Building a Lisp Interpreter from Scratch -- Part 1: Syntax and Parsing

(This is Part 1 of a series of posts on pLisp)

OK, first things first. Before we can start interpreting our lisp code, we need to parse it. Conventional wisdom says that we don't need to use tools like Flex and Bison for this, since Lisp syntax is simplicity itself, and we can roll out our own parsing and scanning functionality. We're not bowing to conventional wisdom; at least I didn't, so Flex and Bison it is. I can hear somebody in the back benches muttering "so much for the 'from scratch' bit": I assure you, this is the only place where we don't roll out our own (actually there are two other pieces of functionality where we make use of third party code, but those are orthogonal to or not directly related what we're trying to achieve, so they don't count. Sue me).

The tokens we're interested in are:
  • Symbols (abc, x, ...)
  • Integers
  • Floating point numbers
  • String literals ("Hello world")
  • Character literals (#\a)
  • Left and right parentheses
  • Quote
  • Back quote
  • Comma
  • Comma-At
Inquiring minds can now mosey over to GitHub for a look at plisp.lex.

In addition to these, we also handle single- and multi-line comments, ignore white spaces and arrow key presses.

A Lisp form begins and ends with parentheses. When all the currently open parentheses are closed, it means the interpreter has something to start interpreting. Needless to say, if you pass the interpreter a parenthesis-less form, i.e., a symbol, a literal or a number constant, this will also be interpreted.
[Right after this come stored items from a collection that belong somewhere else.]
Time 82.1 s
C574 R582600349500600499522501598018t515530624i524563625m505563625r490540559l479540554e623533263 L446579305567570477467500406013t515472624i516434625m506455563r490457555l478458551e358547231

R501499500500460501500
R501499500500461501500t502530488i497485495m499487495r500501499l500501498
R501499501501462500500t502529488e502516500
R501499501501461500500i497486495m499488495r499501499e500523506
Before we feed the interpreter the form in a, well, form suitable for interpretation, we need to discern its structure. This structure is represented by a typedef (oh, by the way, now would be as good a time as any to mention this: we're doing the whole thing in C):

typedef struct expression
{
  int type;
  char *package_name;
  char *atom_value;
  int integer_value;
  float float_value;
  char char_value;
  int nof_elements;
  struct expression **elements;
} expression_t;

The type member indicates what is the type of the expression, captured in these #define's:

#define SYMBOL 1
#define LIST 2
#define INTEGER 3
#define STRING_LITERAL 4
#define CHARACTER 5
#define FLOAT 6

(Source)

The rest of the fields store the value of the expression, depending on its type (e.g. atom_value will be for the case where the expression is a symbol, char_value for when it is a single character, and so on). The elements member stores the elements in case the expression is a list. An added wrinkle is the package name, to handle cases where the symbol name is preceded by the package name, as in 'math:power').

The conversion of the token stream into an expression_t structure is done in plisp.y, the scanner. The distilled logic is as below:

expression: atom | list;
atom: integer | float | string_literal | character_literal | symbol;
list: expressions_in_parens | quoted_expression | backquoted_expression | comma_expression | comma_at_expression;
expressions_in_parens: left_paren expressions right_parens;
quoted_expression: quote expression;
backquoted_expression: backquote expression;
comma_expression: comma expression;
comma_at_expression: comma_at expression;
expressions: /* empty */ | expressions expression;

On a side note, by suitable manipulation of the yyin variable, we can feed the interpreter input from stdin, or from a file of our choosing (e.g. to load the pLisp library).

Once yyparse() has had its way with the input, the interpreter is all set to begin. But we'll delay things a bit more, for a very good reason: in Lisp, code and data are the same (the fancy word for this is homoiconicity), so we get a lot of bang for our buck if we convert an expression_t object to a pLisp object (denoted by OBJECT_PTR) before giving the interpreter the go-ahead. The pLisp object model is the subject of another post.